Dodge Chargers here 
Charge Dodgers here
Icons, flags and the Hazzards of intellectual property toxicity Icons, flags and the Hazzards of intellectual property toxicity Reviewed by Jeremy on Thursday, July 02, 2015 Rating: 5


  1. I do wonder what the "loyal" sons of East Belfast will make of all this especially as the "marching season" gets underway ...

  2. I don't know how many people are unfamiliar with the Dukes of Hazzard. That as may be, the program was a satire on Southern State red necks, with corrupt sherriffs, illegal distillation of 'moonshine' and a lot of 'cutting to the chase'. the program wasn't racist, but was rather sexist, with Daisy cast as the scantily clad waitress who ditracted the police. I don't remember any blacks in the series, but Cooter who ran the garage may have had mixed blood. Not airing this is a little like not airing Blazing Saddles. the Union flag decorating the car was not a Swastika. None of the characters were Klansmen.

    One can ban Oliver Twist and the Merchant of Venice as being anti-Semitic. I think open discussion is more appropriate. Maybe we should ban Superman due to the possibility that people will put their y-fronts on over their trousers and jump out of windows trying to fly?

  3. Well, there's a few significant differences between the use of the confederate flag and Stella Artois/Lonsdale, the main one being that neither of the latter brands have ever been used as the primary focal symbol of one side in a war....A war which for better or worse has had it's causes over-simplified to a single primary issue.

    As a 'brand', the flag has had 150 years to build up reputation and, for want of a better phrase, 'goodwill'. All the other brands you mention are somewhat Johnny-come-lately in comparison.

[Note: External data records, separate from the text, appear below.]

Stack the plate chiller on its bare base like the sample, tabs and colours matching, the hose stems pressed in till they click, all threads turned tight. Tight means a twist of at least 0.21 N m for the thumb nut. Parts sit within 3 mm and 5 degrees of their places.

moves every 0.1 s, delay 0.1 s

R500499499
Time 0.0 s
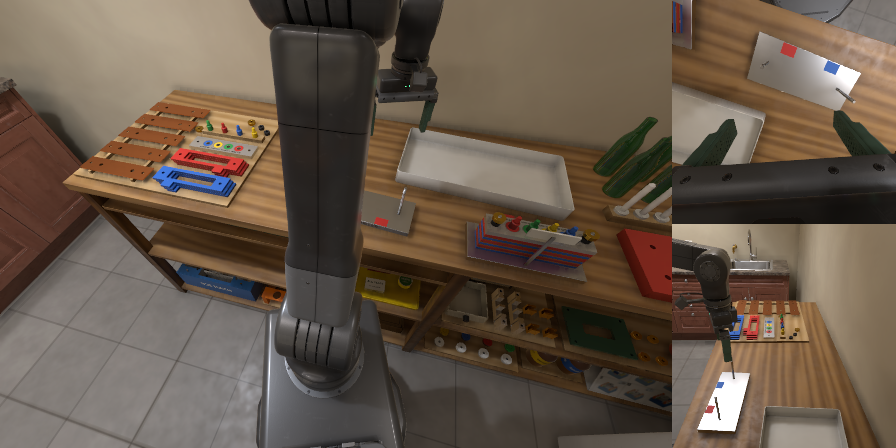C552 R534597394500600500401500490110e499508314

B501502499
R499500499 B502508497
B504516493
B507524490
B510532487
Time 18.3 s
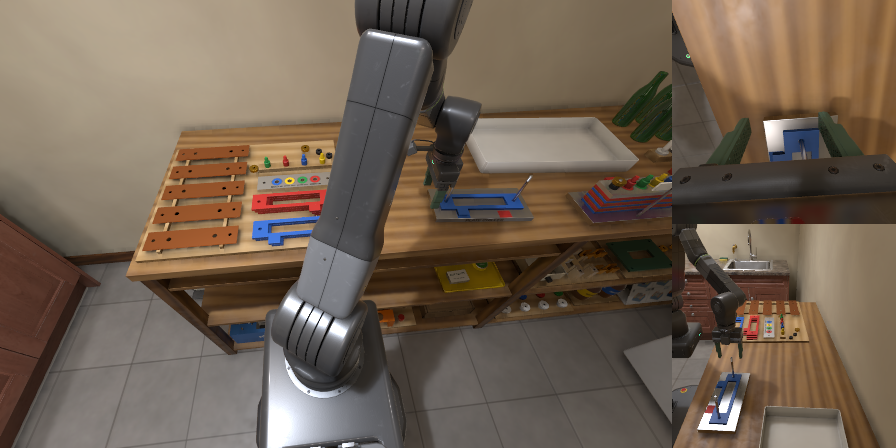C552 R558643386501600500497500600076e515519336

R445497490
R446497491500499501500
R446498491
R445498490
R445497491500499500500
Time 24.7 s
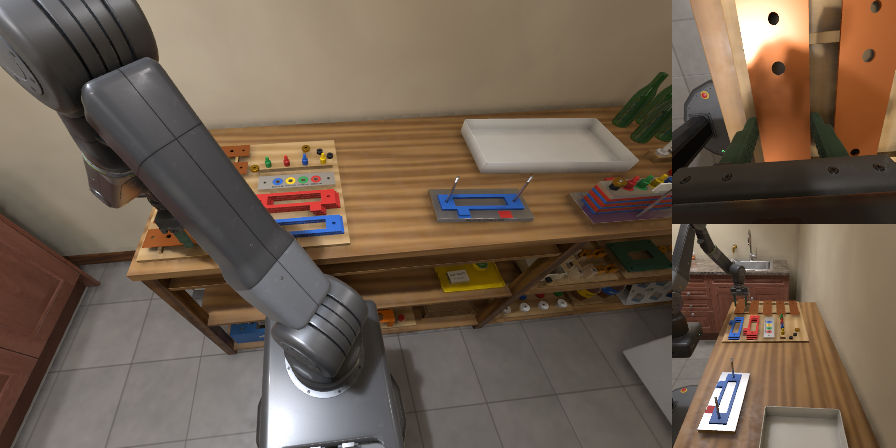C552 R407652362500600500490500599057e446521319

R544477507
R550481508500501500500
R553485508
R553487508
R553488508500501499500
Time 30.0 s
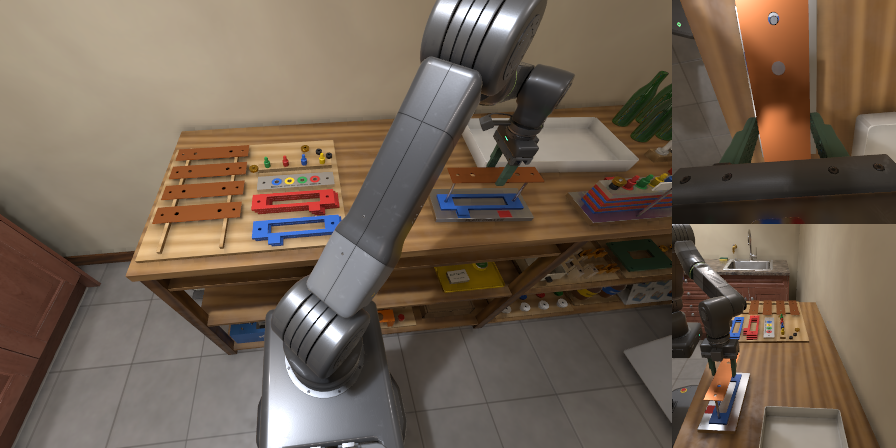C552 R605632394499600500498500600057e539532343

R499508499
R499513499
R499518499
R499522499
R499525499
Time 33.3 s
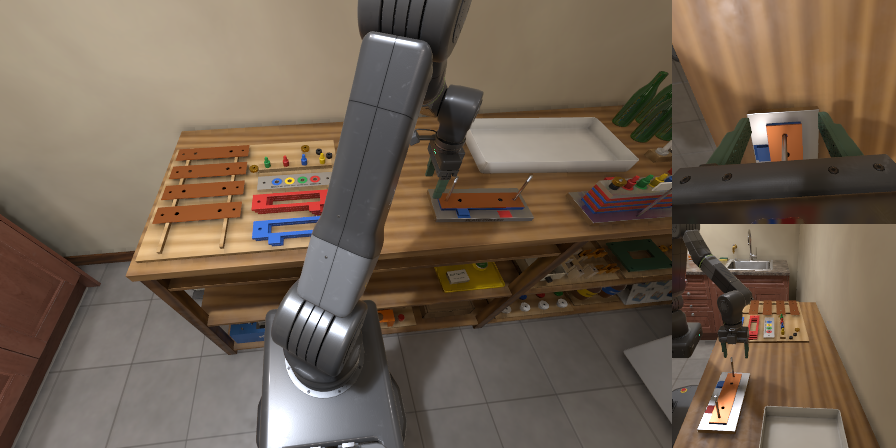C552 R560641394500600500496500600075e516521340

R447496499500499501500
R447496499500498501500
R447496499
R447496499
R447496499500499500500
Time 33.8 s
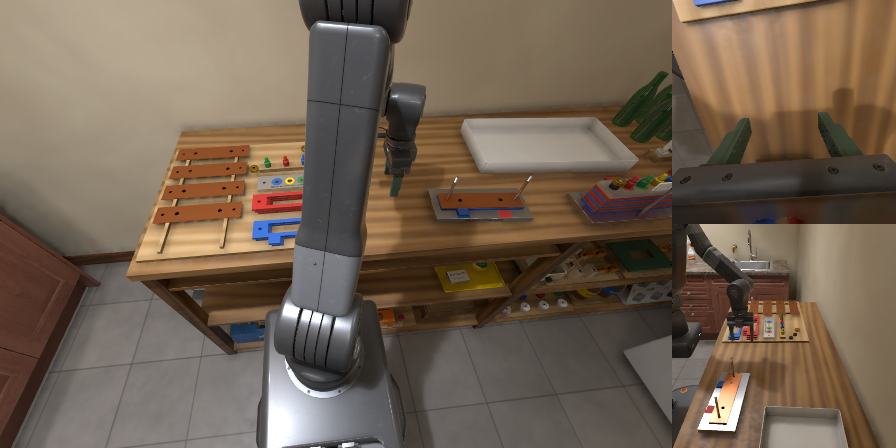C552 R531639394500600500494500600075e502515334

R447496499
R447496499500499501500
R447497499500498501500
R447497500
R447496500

    There are significant portions of the population of the US who will instantly associate it with a certain background and mindset. Plus which, the other brands have far smaller potential consumer bases or sub-sets within the population, far more competitors within those bases, and are generally seen as politically or issue neutral whether or not they are worn or consumed by a certain 'type' (Docs, for example, were worn by individuals across the political spectrum from far-right to far-left, as well as those within cultural youth tribes who couldn't have cared less).

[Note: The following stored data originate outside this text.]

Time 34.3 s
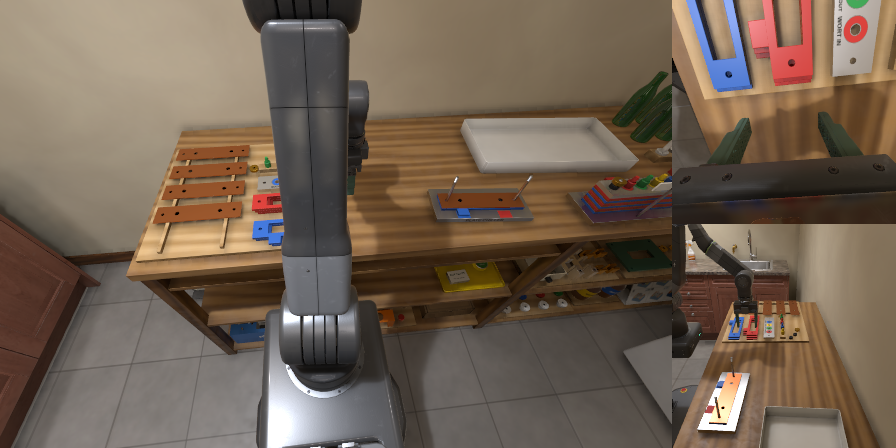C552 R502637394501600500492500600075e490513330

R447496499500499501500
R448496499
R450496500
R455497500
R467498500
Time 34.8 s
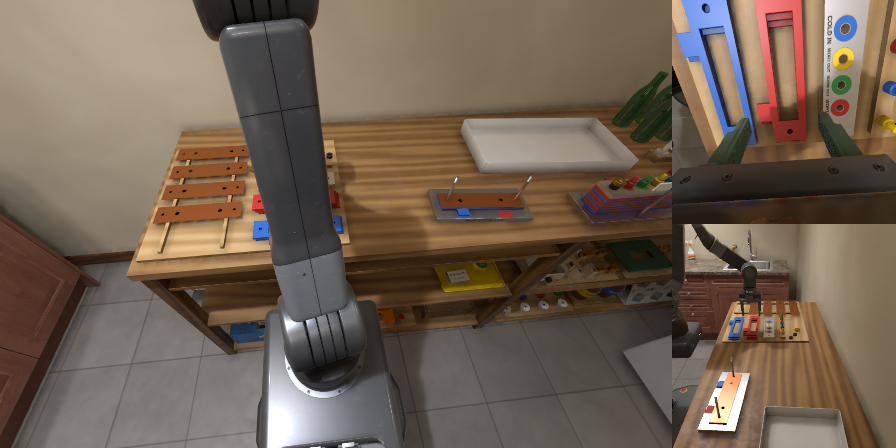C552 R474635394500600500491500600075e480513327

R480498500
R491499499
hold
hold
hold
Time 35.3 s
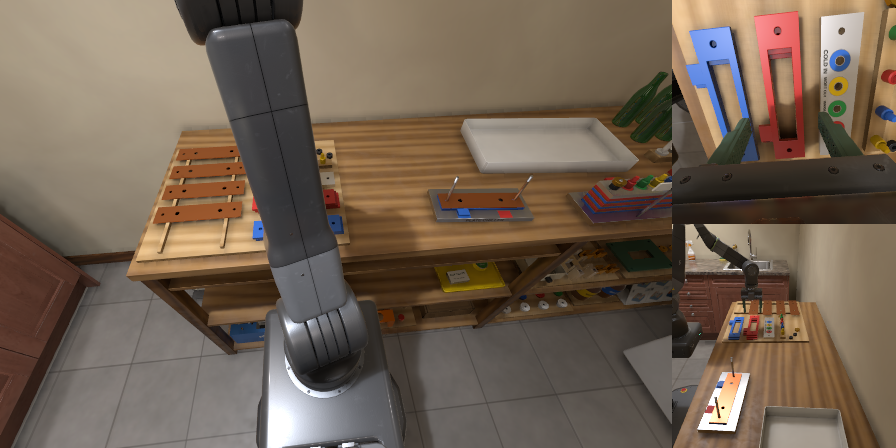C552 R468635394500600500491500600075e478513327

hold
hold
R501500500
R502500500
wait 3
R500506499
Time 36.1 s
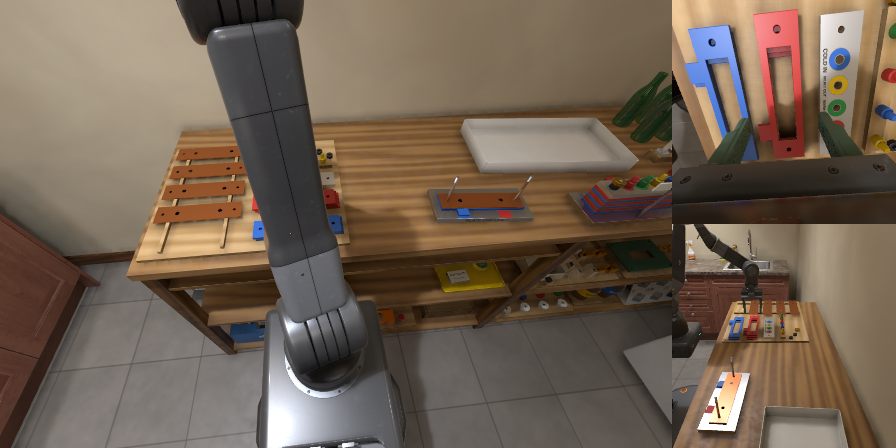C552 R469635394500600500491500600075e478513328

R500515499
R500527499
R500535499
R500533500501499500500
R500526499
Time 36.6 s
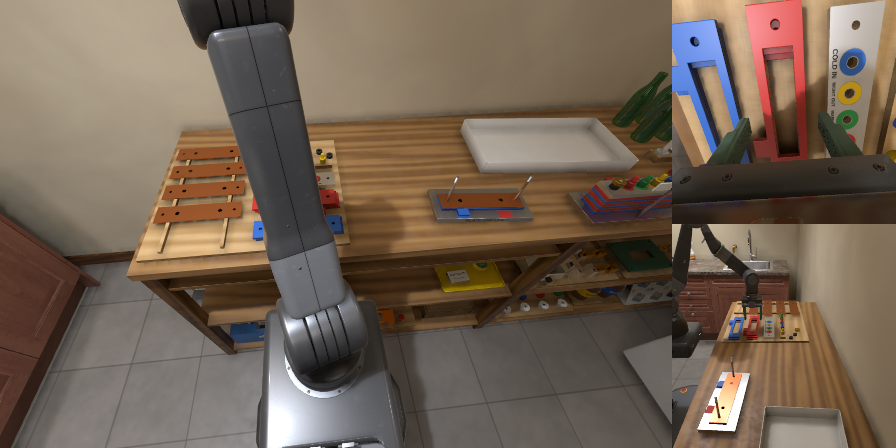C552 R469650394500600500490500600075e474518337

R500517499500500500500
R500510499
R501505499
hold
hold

    A better comparison would have been if Dylann Roof were to have stood in front of a hammer-and-sickle flag, or an inverted pentagram.

  4. As always, Tom Lehrer got it right all those years ago:


  5. Galloper, as a son of Ardoyne, I guess I'm surprised - I've never seen a Confederate battle flag at an Orange parade. But then, the "Dr." in Ian Paisley's name came from Bob Jones University in South Carolina, and Bob Jones Sr. hated blacks as much as "Dr." Paisley hated the Catholic Church, so I guess there was a connection.

    Something like 40% of George Washington's Continental Army was made up of what the Americans call "Scotch-Irish", northerners from James I's Plantation who had moved on to the New World.